“No hay terapia ni cura para monstruos como tú. Eres maldad pura”.
Quizá de los eventos más crueles y trascendentales que se atraviesan en el desarrollo de una persona es el de la violación sexual cuando se es menor de edad y por tal condición expuesto a los abusos de adultos, que ejercen sobre él todo su poder dominante sin la más mínima oportunidad de autoampararse o de ser protegido por la familia o el Estado.
Aunque se tengan y promulguen normas domésticas o internacionales, propuestas para erradicar las oportunidades de abuso y la explotación sexual infantil en sus diferentes manifestaciones, se requiere de una conciencia social muy particular que obligue a la prevención, persecución del delito y protección de las víctimas.
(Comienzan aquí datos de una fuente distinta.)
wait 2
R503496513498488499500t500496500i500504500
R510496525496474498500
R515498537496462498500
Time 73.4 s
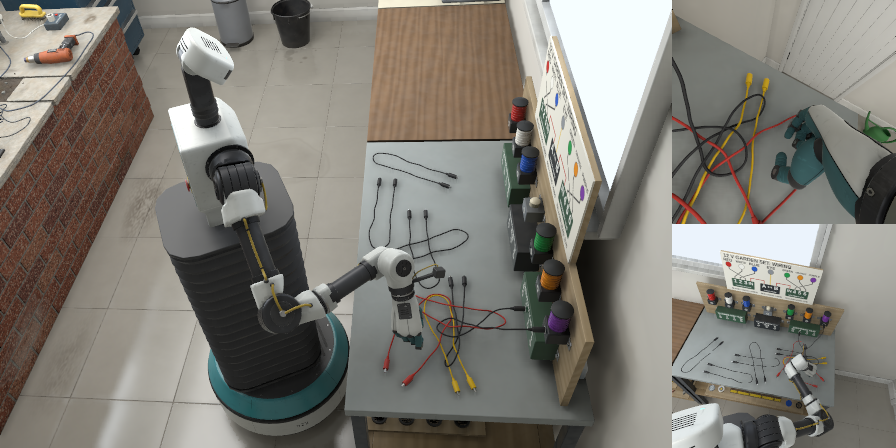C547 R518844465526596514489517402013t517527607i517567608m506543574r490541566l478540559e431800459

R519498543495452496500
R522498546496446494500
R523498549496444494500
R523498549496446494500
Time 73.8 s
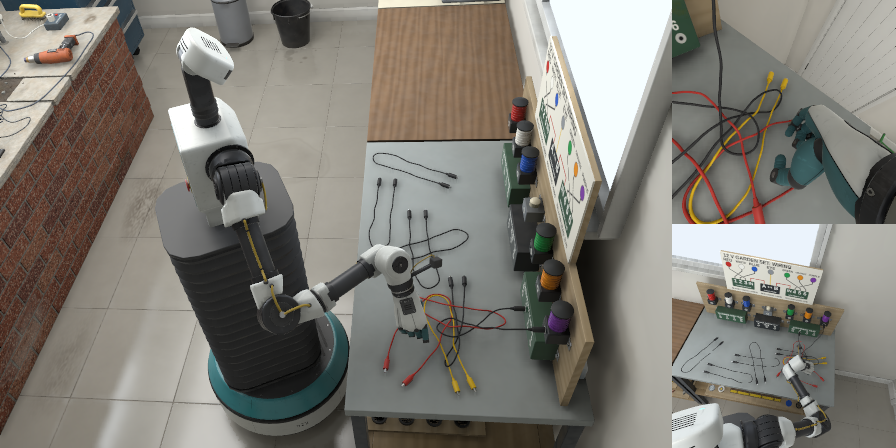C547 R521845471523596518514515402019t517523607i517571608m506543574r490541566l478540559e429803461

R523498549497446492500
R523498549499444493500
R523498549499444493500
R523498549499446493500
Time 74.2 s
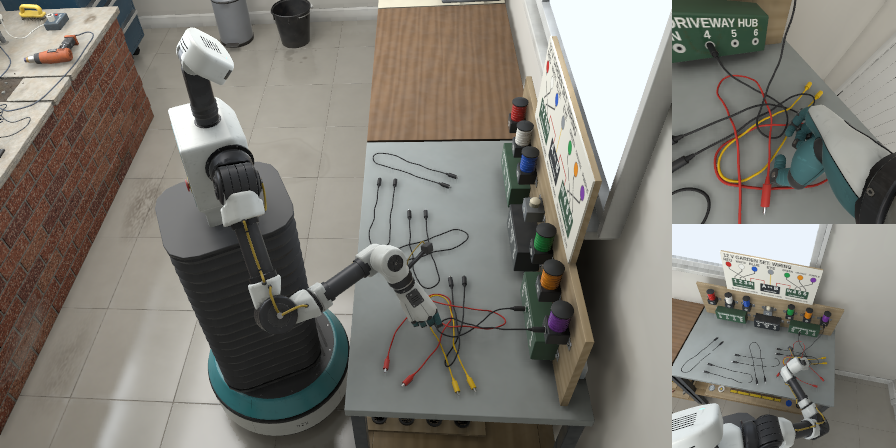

Sin embargo, el primer y fundamental paso está en reconocer la existencia del problema en el mismo entorno y sobre todo romper con ese silencio cómplice para delatar a los abusadores o sospechosos de la aberrante conducta a exponer.
Existen diversos componentes que favorecen este tipo de situaciones de abuso y explotación sexual infantil, destacándose entre los factores sociales la ignorancia del niño o niña como persona con derechos —dentro del contexto de dependencia del adulto responsable de su protección—, lo promovido desde los medios masivos de comunicación y redes sociales, la tolerancia social a la pornografía o prostitución infantil, costumbres culturales sobre el matrimonio prematuro, alcoholismo, drogadicción y/o pésimas relaciones familiares.
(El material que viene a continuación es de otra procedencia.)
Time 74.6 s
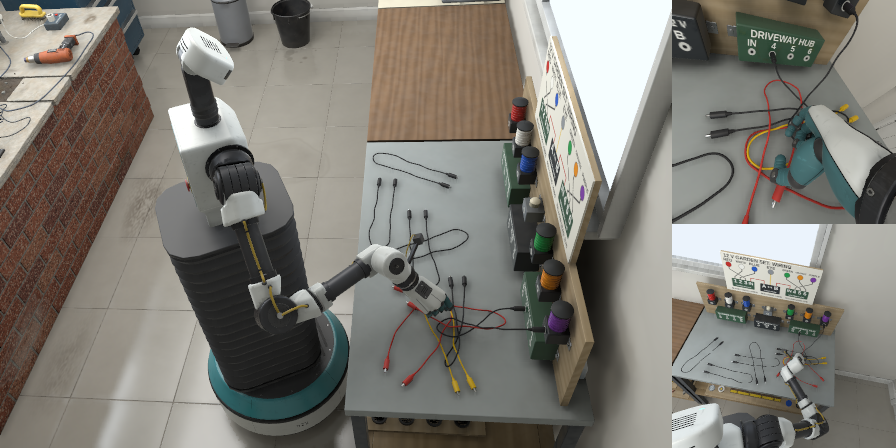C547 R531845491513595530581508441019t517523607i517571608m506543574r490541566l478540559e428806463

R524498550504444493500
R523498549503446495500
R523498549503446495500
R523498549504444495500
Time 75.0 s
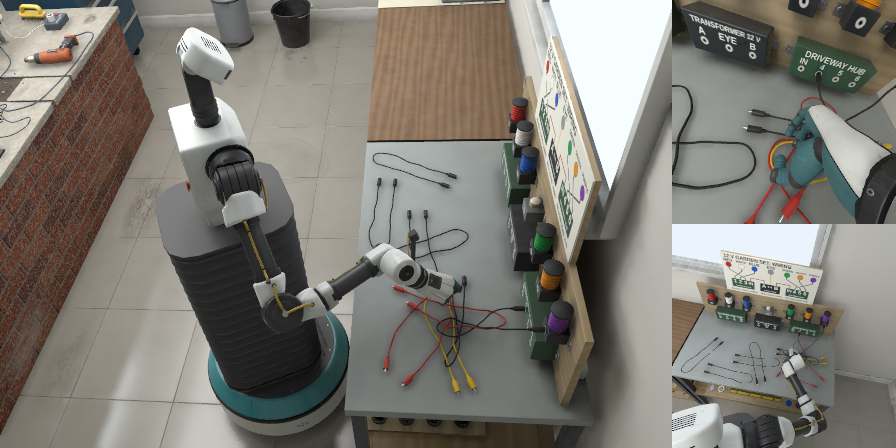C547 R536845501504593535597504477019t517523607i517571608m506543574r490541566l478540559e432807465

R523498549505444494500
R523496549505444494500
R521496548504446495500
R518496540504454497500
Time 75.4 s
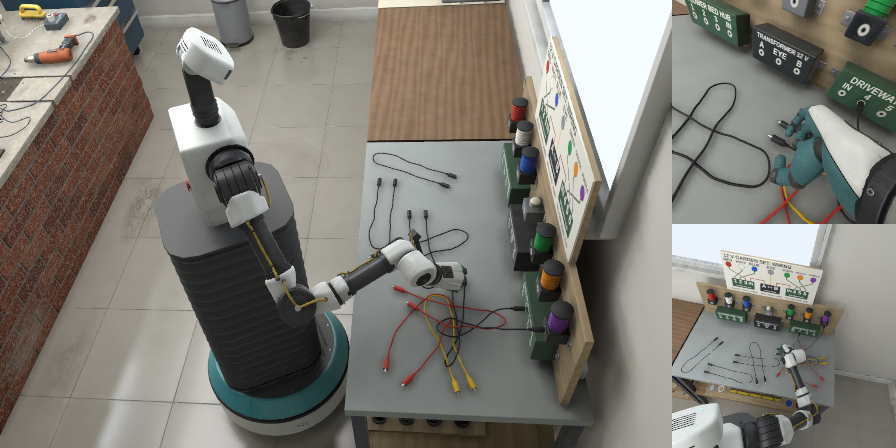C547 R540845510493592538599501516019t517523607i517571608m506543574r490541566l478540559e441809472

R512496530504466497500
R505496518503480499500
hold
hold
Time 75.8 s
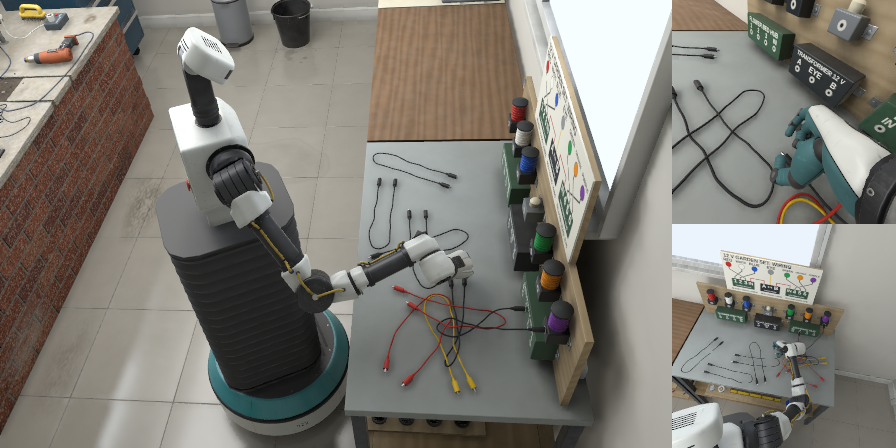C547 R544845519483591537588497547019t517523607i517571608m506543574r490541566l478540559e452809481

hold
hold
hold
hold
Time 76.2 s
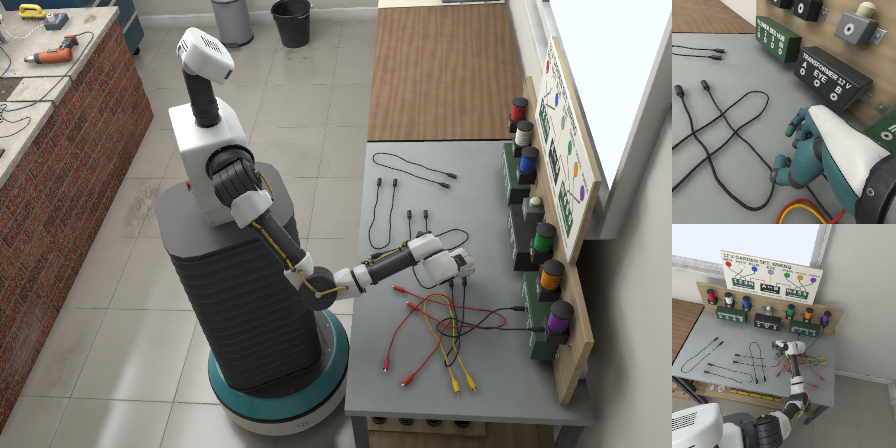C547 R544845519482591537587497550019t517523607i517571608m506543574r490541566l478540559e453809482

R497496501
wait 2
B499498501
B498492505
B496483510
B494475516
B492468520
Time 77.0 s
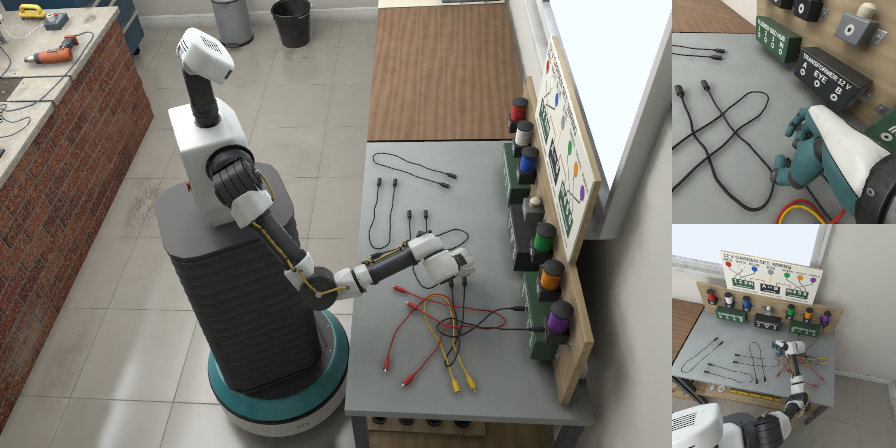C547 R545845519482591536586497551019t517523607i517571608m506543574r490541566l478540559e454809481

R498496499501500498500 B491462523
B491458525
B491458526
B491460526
También los hay de carácter personal, como aquellos niños o niñas que presentan algún grado de discapacidad, aquellos que no gozan de vínculos afectivos seguros con sus cuidadores o que maduran en un ambiente de violencia de género, esos infantes desinformados sobre los riesgos de su sexualidad, que terminan siendo propensos a los ataques de los violadores y aquellos que por desidia en la familia crecen sin normas o reglas de comportamiento.
Pero en los agresores del mismo modo se van desarrollando patrones de identificación de su tendenciosa conducta, si se observa a quienes provienen de escenarios donde se ejerce o ejerció la violencia de género, de familias con historiales de maltrato físico, psicológico o sexual, consumidores de pornografía y trastornados psicopáticamente.
¿En que podría diferenciarse el ataque contra el menor si proviene de un sacerdote, un profesional de alta sociedad o un vulgar abusador, que se aprovechan o crean la oportunidad para dañar y satisfacer sus perversos instintos, si al final el resultado es el mismo —el inmenso e irreparable daño a la vida de esa personita que pudo haber tenido una mejor oportunidad para crecer y desarrollarse, acorde a un emotivo proyecto de vida—?
No hay excusas sociales, ni eximentes jurídicos con fuerza suficiente para establecer que la condena de un desalmado de estos tenga alguna consideración menor a la cadena perpetua, dentro de la tipificación del delito en la legislación colombiana, aunque la cárcel de por vida seguirá pareciendo laxa ante otras legislaciones que han establecido la pena de muerte para los autores de este tipo de crímenes, no sin antes haberles pasado por un plan piloto que debería implementarse a prima facie una vez el juicio lo declare culpable de violación o agresión a un menor, incluyendo la inyección de fármacos y, si es del caso recurrir a la castración química.
Es que si la amenaza de cárcel, la condena de por vida o el constreñimiento con la muerte no son suficientes para erradicar la perversa intencionalidad de los adultos abusivos, entonces ¿quién protegerá a nuestros niños?